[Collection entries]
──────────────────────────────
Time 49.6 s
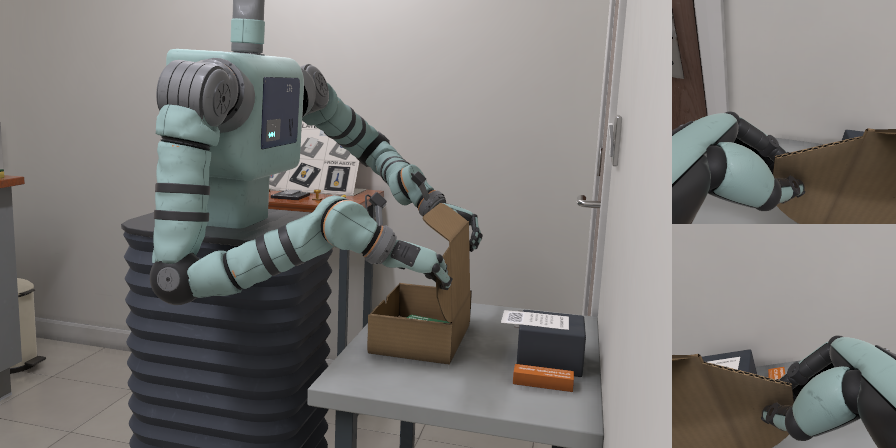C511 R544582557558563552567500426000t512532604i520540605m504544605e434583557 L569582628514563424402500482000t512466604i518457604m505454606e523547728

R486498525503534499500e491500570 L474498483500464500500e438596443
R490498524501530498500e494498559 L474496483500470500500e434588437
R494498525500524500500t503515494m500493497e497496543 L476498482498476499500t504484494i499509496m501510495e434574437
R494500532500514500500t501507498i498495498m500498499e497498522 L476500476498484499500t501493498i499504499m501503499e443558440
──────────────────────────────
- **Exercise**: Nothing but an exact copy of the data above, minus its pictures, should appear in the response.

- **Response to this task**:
Time 49.6 s
C511 R544582557558563552567500426000t512532604i520540605m504544605e434583557 L569582628514563424402500482000t512466604i518457604m505454606e523547728

R486498525503534499500e491500570 L474498483500464500500e438596443
R490498524501530498500e494498559 L474496483500470500500e434588437
R494498525500524500500t503515494m500493497e497496543 L476498482498476499500t504484494i499509496m501510495e434574437
R494500532500514500500t501507498i498495498m500498499e497498522 L476500476498484499500t501493498i499504499m501503499e443558440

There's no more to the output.